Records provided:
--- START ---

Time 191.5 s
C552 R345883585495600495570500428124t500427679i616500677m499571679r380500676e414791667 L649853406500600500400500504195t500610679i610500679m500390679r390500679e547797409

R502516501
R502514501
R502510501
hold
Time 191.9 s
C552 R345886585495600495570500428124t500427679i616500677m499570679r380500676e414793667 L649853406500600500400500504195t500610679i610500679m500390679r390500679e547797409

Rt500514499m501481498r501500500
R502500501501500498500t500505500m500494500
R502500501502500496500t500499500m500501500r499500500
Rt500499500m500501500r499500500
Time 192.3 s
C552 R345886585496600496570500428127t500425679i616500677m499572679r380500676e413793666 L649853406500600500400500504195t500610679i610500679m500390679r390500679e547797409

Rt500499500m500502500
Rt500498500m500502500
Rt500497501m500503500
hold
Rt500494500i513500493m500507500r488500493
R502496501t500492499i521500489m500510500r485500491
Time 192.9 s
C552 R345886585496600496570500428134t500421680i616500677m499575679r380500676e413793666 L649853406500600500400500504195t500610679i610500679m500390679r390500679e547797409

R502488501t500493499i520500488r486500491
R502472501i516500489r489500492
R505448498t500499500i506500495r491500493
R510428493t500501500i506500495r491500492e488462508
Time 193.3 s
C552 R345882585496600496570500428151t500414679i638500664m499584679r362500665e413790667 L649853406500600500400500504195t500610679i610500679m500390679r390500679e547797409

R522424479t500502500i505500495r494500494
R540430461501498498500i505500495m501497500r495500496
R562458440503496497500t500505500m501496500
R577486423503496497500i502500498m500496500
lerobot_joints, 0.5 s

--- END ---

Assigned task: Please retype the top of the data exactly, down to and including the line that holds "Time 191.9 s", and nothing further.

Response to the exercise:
Time 191.5 s
C552 R345883585495600495570500428124t500427679i616500677m499571679r380500676e414791667 L649853406500600500400500504195t500610679i610500679m500390679r390500679e547797409

R502516501
R502514501
R502510501
hold
Time 191.9 s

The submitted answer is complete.